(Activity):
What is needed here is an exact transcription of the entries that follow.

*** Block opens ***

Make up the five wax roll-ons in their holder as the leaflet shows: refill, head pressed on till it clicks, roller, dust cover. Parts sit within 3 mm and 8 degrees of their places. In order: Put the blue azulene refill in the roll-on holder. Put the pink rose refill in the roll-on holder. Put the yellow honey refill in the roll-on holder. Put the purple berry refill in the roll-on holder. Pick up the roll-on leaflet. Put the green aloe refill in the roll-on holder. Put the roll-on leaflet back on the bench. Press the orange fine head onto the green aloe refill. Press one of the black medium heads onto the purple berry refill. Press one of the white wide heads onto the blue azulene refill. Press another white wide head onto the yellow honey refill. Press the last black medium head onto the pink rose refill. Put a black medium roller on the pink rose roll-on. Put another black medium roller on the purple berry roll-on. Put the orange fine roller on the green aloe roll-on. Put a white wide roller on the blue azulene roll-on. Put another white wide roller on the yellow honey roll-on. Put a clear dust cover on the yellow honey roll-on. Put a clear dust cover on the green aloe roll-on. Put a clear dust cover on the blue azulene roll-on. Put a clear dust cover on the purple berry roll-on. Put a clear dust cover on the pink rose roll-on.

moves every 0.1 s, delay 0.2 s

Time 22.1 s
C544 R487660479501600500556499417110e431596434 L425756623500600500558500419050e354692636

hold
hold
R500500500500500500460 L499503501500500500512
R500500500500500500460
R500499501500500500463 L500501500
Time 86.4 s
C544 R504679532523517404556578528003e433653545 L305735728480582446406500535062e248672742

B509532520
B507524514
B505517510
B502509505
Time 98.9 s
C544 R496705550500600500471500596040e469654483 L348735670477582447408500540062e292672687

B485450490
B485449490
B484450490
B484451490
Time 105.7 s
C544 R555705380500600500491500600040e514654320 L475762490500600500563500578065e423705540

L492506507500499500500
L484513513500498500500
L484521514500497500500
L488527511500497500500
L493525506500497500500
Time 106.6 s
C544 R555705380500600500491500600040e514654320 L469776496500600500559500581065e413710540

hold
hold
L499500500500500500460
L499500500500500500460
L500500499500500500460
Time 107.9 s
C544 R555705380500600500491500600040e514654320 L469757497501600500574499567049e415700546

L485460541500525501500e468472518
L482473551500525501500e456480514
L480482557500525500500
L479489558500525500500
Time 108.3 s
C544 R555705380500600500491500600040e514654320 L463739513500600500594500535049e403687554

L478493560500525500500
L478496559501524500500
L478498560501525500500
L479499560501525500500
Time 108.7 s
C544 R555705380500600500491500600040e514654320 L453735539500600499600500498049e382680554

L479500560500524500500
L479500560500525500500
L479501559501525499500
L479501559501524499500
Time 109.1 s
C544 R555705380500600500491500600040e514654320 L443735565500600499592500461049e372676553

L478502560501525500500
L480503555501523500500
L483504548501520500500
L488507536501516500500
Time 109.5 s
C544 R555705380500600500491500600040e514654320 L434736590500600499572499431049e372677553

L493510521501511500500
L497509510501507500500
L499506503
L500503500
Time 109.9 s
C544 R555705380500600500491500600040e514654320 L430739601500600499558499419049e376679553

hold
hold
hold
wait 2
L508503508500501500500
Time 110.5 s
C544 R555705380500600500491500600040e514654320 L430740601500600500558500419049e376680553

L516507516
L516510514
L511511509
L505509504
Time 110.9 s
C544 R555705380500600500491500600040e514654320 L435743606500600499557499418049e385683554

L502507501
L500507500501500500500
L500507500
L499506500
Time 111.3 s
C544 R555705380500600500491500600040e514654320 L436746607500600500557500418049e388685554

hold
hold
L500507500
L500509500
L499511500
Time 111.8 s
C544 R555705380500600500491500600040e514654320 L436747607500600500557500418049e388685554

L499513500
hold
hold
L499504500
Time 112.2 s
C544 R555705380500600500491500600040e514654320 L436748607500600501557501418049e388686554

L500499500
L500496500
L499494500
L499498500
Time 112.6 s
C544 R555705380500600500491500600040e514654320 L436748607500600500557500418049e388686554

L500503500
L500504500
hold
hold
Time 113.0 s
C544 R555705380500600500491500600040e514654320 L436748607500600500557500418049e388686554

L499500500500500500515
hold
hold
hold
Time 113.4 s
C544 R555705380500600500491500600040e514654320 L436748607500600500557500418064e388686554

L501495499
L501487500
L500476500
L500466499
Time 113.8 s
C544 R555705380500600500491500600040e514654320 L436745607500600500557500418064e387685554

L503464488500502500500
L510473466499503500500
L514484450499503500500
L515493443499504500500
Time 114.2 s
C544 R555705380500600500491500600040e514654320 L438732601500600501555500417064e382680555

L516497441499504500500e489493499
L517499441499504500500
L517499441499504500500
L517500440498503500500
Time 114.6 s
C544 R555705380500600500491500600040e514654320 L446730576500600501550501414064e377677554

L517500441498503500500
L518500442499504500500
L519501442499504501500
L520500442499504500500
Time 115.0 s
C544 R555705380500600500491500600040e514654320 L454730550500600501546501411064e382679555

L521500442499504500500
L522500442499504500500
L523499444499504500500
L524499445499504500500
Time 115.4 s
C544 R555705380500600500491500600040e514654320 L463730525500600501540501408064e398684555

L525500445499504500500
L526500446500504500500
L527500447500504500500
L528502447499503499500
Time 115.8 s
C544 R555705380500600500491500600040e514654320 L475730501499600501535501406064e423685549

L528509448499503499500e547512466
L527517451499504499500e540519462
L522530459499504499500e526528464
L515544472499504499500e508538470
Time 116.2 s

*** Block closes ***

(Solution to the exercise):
Make up the five wax roll-ons in their holder as the leaflet shows: refill, head pressed on till it clicks, roller, dust cover. Parts sit within 3 mm and 8 degrees of their places. In order: Put the blue azulene refill in the roll-on holder. Put the pink rose refill in the roll-on holder. Put the yellow honey refill in the roll-on holder. Put the purple berry refill in the roll-on holder. Pick up the roll-on leaflet. Put the green aloe refill in the roll-on holder. Put the roll-on leaflet back on the bench. Press the orange fine head onto the green aloe refill. Press one of the black medium heads onto the purple berry refill. Press one of the white wide heads onto the blue azulene refill. Press another white wide head onto the yellow honey refill. Press the last black medium head onto the pink rose refill. Put a black medium roller on the pink rose roll-on. Put another black medium roller on the purple berry roll-on. Put the orange fine roller on the green aloe roll-on. Put a white wide roller on the blue azulene roll-on. Put another white wide roller on the yellow honey roll-on. Put a clear dust cover on the yellow honey roll-on. Put a clear dust cover on the green aloe roll-on. Put a clear dust cover on the blue azulene roll-on. Put a clear dust cover on the purple berry roll-on. Put a clear dust cover on the pink rose roll-on.

moves every 0.1 s, delay 0.2 s

Time 22.1 s
C544 R487660479501600500556499417110e431596434 L425756623500600500558500419050e354692636

hold
hold
R500500500500500500460 L499503501500500500512
R500500500500500500460
R500499501500500500463 L500501500
Time 86.4 s
C544 R504679532523517404556578528003e433653545 L305735728480582446406500535062e248672742

B509532520
B507524514
B505517510
B502509505
Time 98.9 s
C544 R496705550500600500471500596040e469654483 L348735670477582447408500540062e292672687

B485450490
B485449490
B484450490
B484451490
Time 105.7 s
C544 R555705380500600500491500600040e514654320 L475762490500600500563500578065e423705540

L492506507500499500500
L484513513500498500500
L484521514500497500500
L488527511500497500500
L493525506500497500500
Time 106.6 s
C544 R555705380500600500491500600040e514654320 L469776496500600500559500581065e413710540

hold
hold
L499500500500500500460
L499500500500500500460
L500500499500500500460
Time 107.9 s
C544 R555705380500600500491500600040e514654320 L469757497501600500574499567049e415700546

L485460541500525501500e468472518
L482473551500525501500e456480514
L480482557500525500500
L479489558500525500500
Time 108.3 s
C544 R555705380500600500491500600040e514654320 L463739513500600500594500535049e403687554

L478493560500525500500
L478496559501524500500
L478498560501525500500
L479499560501525500500
Time 108.7 s
C544 R555705380500600500491500600040e514654320 L453735539500600499600500498049e382680554

L479500560500524500500
L479500560500525500500
L479501559501525499500
L479501559501524499500
Time 109.1 s
C544 R555705380500600500491500600040e514654320 L443735565500600499592500461049e372676553

L478502560501525500500
L480503555501523500500
L483504548501520500500
L488507536501516500500
Time 109.5 s
C544 R555705380500600500491500600040e514654320 L434736590500600499572499431049e372677553

L493510521501511500500
L497509510501507500500
L499506503
L500503500
Time 109.9 s
C544 R555705380500600500491500600040e514654320 L430739601500600499558499419049e376679553

hold
hold
hold
wait 2
L508503508500501500500
Time 110.5 s
C544 R555705380500600500491500600040e514654320 L430740601500600500558500419049e376680553

L516507516
L516510514
L511511509
L505509504
Time 110.9 s
C544 R555705380500600500491500600040e514654320 L435743606500600499557499418049e385683554

L502507501
L500507500501500500500
L500507500
L499506500
Time 111.3 s
C544 R555705380500600500491500600040e514654320 L436746607500600500557500418049e388685554

hold
hold
L500507500
L500509500
L499511500
Time 111.8 s
C544 R555705380500600500491500600040e514654320 L436747607500600500557500418049e388685554

L499513500
hold
hold
L499504500
Time 112.2 s
C544 R555705380500600500491500600040e514654320 L436748607500600501557501418049e388686554

L500499500
L500496500
L499494500
L499498500
Time 112.6 s
C544 R555705380500600500491500600040e514654320 L436748607500600500557500418049e388686554

L500503500
L500504500
hold
hold
Time 113.0 s
C544 R555705380500600500491500600040e514654320 L436748607500600500557500418049e388686554

L499500500500500500515
hold
hold
hold
Time 113.4 s
C544 R555705380500600500491500600040e514654320 L436748607500600500557500418064e388686554

L501495499
L501487500
L500476500
L500466499
Time 113.8 s
C544 R555705380500600500491500600040e514654320 L436745607500600500557500418064e387685554

L503464488500502500500
L510473466499503500500
L514484450499503500500
L515493443499504500500
Time 114.2 s
C544 R555705380500600500491500600040e514654320 L438732601500600501555500417064e382680555

L516497441499504500500e489493499
L517499441499504500500
L517499441499504500500
L517500440498503500500
Time 114.6 s
C544 R555705380500600500491500600040e514654320 L446730576500600501550501414064e377677554

L517500441498503500500
L518500442499504500500
L519501442499504501500
L520500442499504500500
Time 115.0 s
C544 R555705380500600500491500600040e514654320 L454730550500600501546501411064e382679555

L521500442499504500500
L522500442499504500500
L523499444499504500500
L524499445499504500500
Time 115.4 s
C544 R555705380500600500491500600040e514654320 L463730525500600501540501408064e398684555

L525500445499504500500
L526500446500504500500
L527500447500504500500
L528502447499503499500
Time 115.8 s
C544 R555705380500600500491500600040e514654320 L475730501499600501535501406064e423685549

L528509448499503499500e547512466
L527517451499504499500e540519462
L522530459499504499500e526528464
L515544472499504499500e508538470
Time 116.2 s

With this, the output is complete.